A cura del Dott. Emanuele Pavesio, Dietista
L’obesità è un fattore di rischio per l’osteoartrosi e non solo per l’aumento del carico sulle articolazioni11, gioca, infatti, un ruolo importante nel peggioramento dello stato infiammatorio. L’aumento della massa grassa promuove l’infiammazione cronica di basso grado, attraverso una maggiore secrezione di:
- adipochine, tra cui adiponectina e leptina, che sono mediatori infiammatori a livello della cartilagine
- citochine pro-infiammatorie, in particolare TNF-α ed IL-1 (12).
Vi è inoltre un’associazione tra l’aumento delle componenti della sindrome metabolica (adiposità centrale, dislipidemia, ipertensione e iperglicemia) e peggioramento della sintomatologia nei pazienti con osteoartrite al ginocchio (13).
Una dieta corretta ed equilibrata rappresenta un ottimo strumento per la prevenzione ed il trattamento dell’obesità e della sindrome metabolica, specie se supportata da adeguati livelli di attività fisica (14,15).
La terapia enzimatica potrebbe favorire il miglioramento della sensibilità insulinica, oltre a ridurre lo stato infiammatorio in generale, agendo proprio sulle citochine pro-infiammatorie legate all’obesità e riducendo lo stress ossidativo (3,4).
Davide Allegri approfondisce il tema con la Dott.ssa Rosalba Galletti, specialista in diabetologia e malattie metaboliche.
Le malattie articolari di origine infiammatoria rappresentano una vera e propria sfida per il clinico, quali sono le componenti che maggiormente influiscono sulla prognosi e quali sono le strategie preventive?
Tali malattie rappresentano una sfida perché sono molto diffuse ma, soprattutto, perché spesso sono associate a situazioni di comorbilità.
L’infiammazione di basso grado, coprotagonista di molte patologie, agisce in modo subdolo, a livello sistemico e spesso asintomatico.

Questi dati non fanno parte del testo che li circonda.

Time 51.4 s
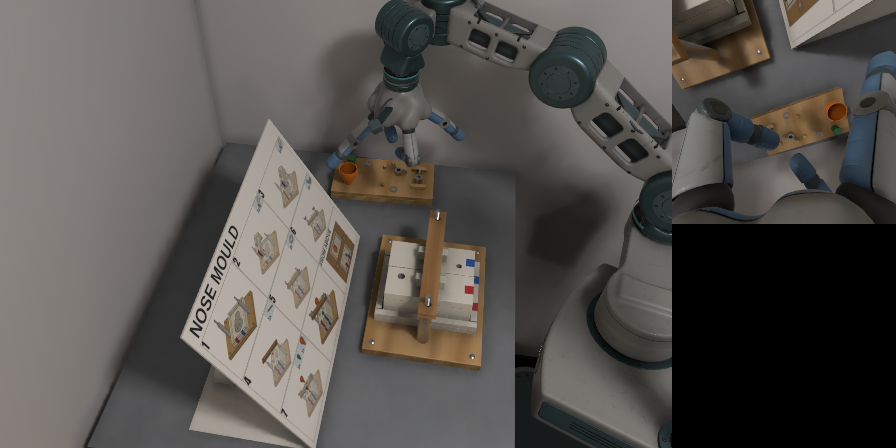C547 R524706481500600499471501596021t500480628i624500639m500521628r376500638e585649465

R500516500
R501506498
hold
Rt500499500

In queste situazioni, come nella maggior parte delle patologie conclamate, lo stile di vita può giocare un ruolo importante.
Le malattie articolari di origine infiammatoria sono patologie multifattoriali ed è per questo che l’approccio clinico dovrà essere trasversale. Dapprima, procedendo con le adeguate indagini medico-diagnostiche per poi continuare con la sensibilizzazione e “formazione” del paziente nella gestione della propria situazione clinica.

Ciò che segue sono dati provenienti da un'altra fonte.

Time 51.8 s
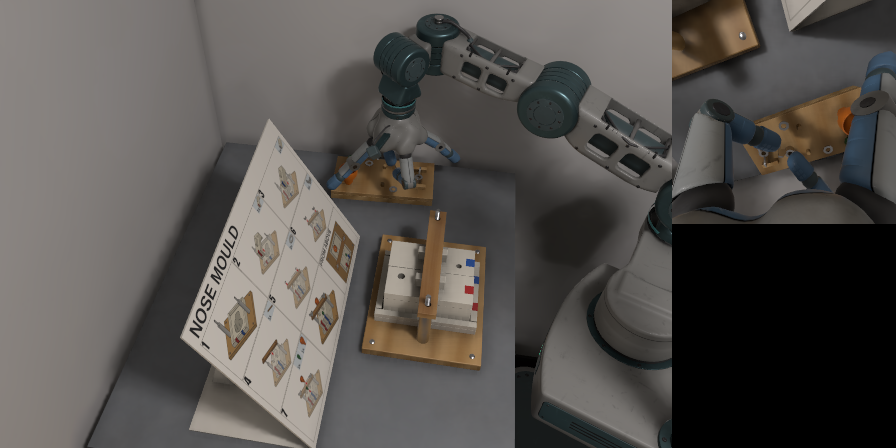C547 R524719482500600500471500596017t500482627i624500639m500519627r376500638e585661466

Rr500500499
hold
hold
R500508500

Obesità, disturbi e disfunzioni gastrointestinali, sedentarietà, stress, fumo, alcol e stili di vita scorretti sono gli elementi che più influenzano la prognosi, ma anche i fattori di rischio più gravi nello sviluppo di patologie croniche come l’osteoartrite.
Spesso il medico si trova di fronte a un abuso di FANS da parte del paziente per far fronte alla sintomatologia. Quale altro importante beneficio può trarre il paziente dalla terapia enzimatica?

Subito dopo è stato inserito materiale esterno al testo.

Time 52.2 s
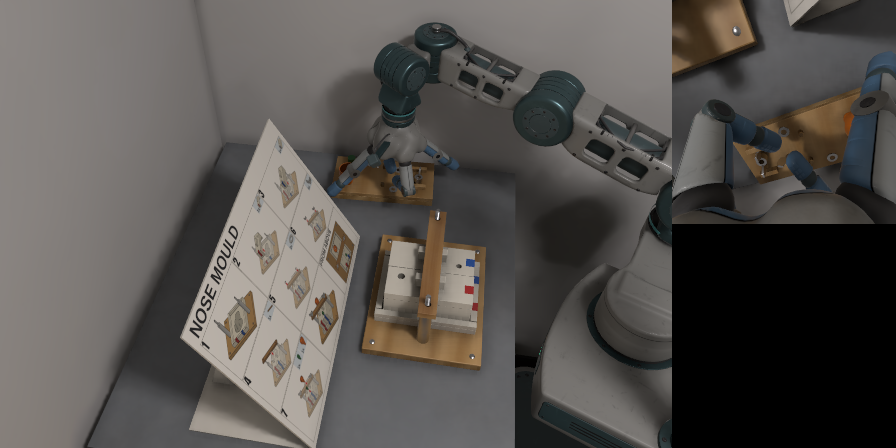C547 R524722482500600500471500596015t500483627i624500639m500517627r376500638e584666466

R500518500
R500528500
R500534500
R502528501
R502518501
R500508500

Prima di tutto stiamo parlando di un’integrazione nutrizionale - la terapia enzimatica -, e non di un farmaco. I pazienti assumono quindi delle sostanze con azione antinfiammatoria (ad es. bromelina, tripsina e quercetina/rutina), senza però creare gli effetti collaterali dei FANS che, come sappiamo, non riguardano solo il tratto gastro intestinale.
Inoltre, l’utilizzo degli enzimi non si limita unicamente al periodo curativo della patologia conclamata, ma un altro punto di forza dell’integrazione con enzimi proteolitici e flavonoidi lo troviamo nella prevenzione.
Abbiamo quindi a disposizione integratori con una valenza multipla, sia sul sistema dell’infiammazione sia sulla risposta immunitaria, che possono essere ampiamente utilizzati anche in campo preventivo per contrastare i fattori di rischio e l’insorgenza di uno stato infiammatorio cronico.